Если вернуться к «Войцеку», у Бюхнера изначально пьеса основана на реальных событиях. Какой-то армейский цирюльник зарезал жену. Его судили, но возник юридический прецедент в истории – впервые не осудили человека, признанного сумасшедшим. Мы оттолкнулись от этой истории и решили, что наш Войцек – вовсе не сумасшедший. Просто он в своих философских внутренних исканиях дошёл до желания в духе Раскльникова познать зло до конца. А его «сумасшествие» просто игра. Мне ужасно помог этот ход.

Кстати, если вернуться к вопросу о том, что я хотел бы сыграть, я довольно долго хотел сыграть Смердякова. Ещё со студенческой скамьи, когда мы делали сцены из Достоевского, и я играл Чёрта.

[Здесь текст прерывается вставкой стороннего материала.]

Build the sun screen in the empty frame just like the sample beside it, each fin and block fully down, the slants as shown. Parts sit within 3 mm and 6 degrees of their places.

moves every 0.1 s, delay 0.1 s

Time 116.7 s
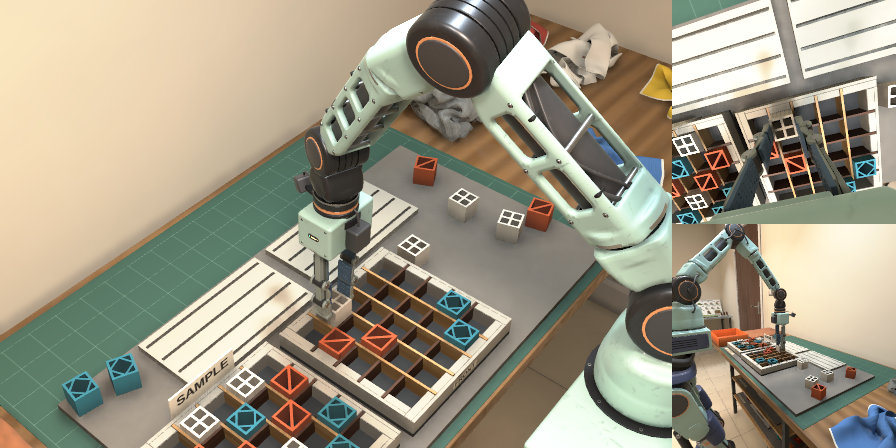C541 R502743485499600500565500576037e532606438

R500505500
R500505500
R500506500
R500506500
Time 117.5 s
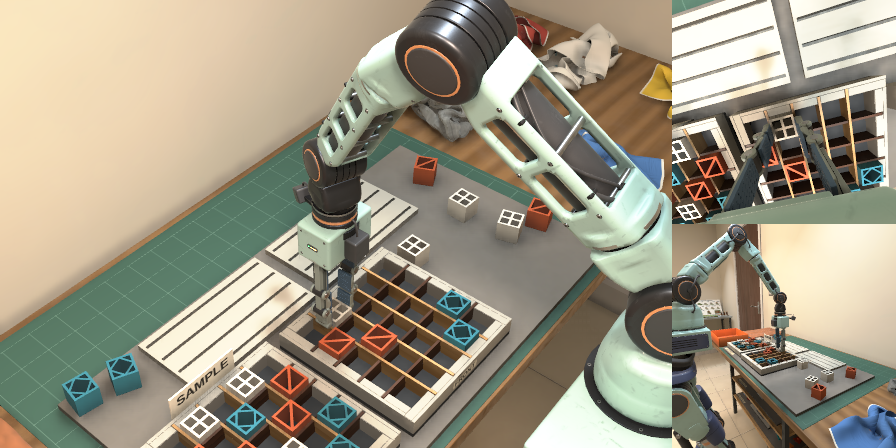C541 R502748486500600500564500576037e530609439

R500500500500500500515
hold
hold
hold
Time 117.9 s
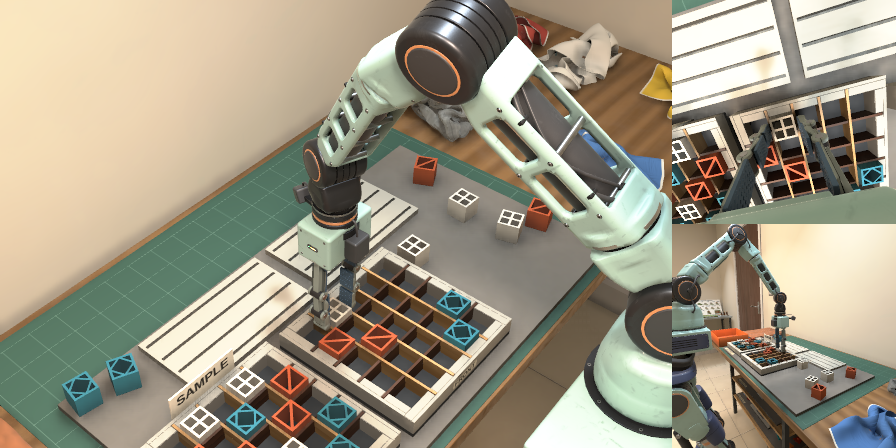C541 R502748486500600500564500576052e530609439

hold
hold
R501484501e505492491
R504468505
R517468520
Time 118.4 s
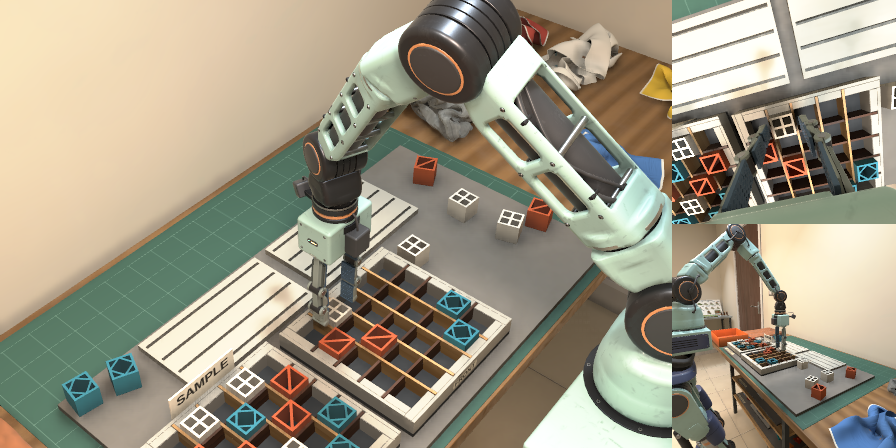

Уже тогда меня страшно заинтересовал Смердяков, как человек, который сознательно идёт в зону абсолютного зла, чтобы посмотреть, как оно будет, чтобы зло потрогать. Это страшный, сумасшедший опыт. Но многие ведь, к сожалению, на землю приходят ради него и упорствуют во зле. Словом, наша профессия страшно интересна – она даёт возможность относительно безопасно, в лабораторных условиях и гомеопатических дозах изучить и попробовать, как всё устроено.

– «Сатирикон» для вас – это любовь? Или уже судьба? Или просто место работы, одно из нескольких?

– Если бы не было «Сатирикона», я не связывался больше ни с каким другим театром и существовал бы в свободном полёте. Мне театр очень нужен, нужен ли я ему – не знаю. Но мне нужно иметь доступ в лабораторию, потому что практически никакая антреприза не занимается лабораторией творчества: ты показываешь то, что хотят видеть зритель, и зарабатываешь деньги. Собрались, сыгрались, разбежались, даже если продержались несколько лет. Прекрасный пример – «Гамлет» Стуруа, сделанный в «Сатириконе», и его же «Ромео и Джульетта», сделанные в антрепризе, когда он не знал, с кем сегодня будет репетиция.

Так что «Сатирикон» – единственный театр, в котором я в принципе могу существовать.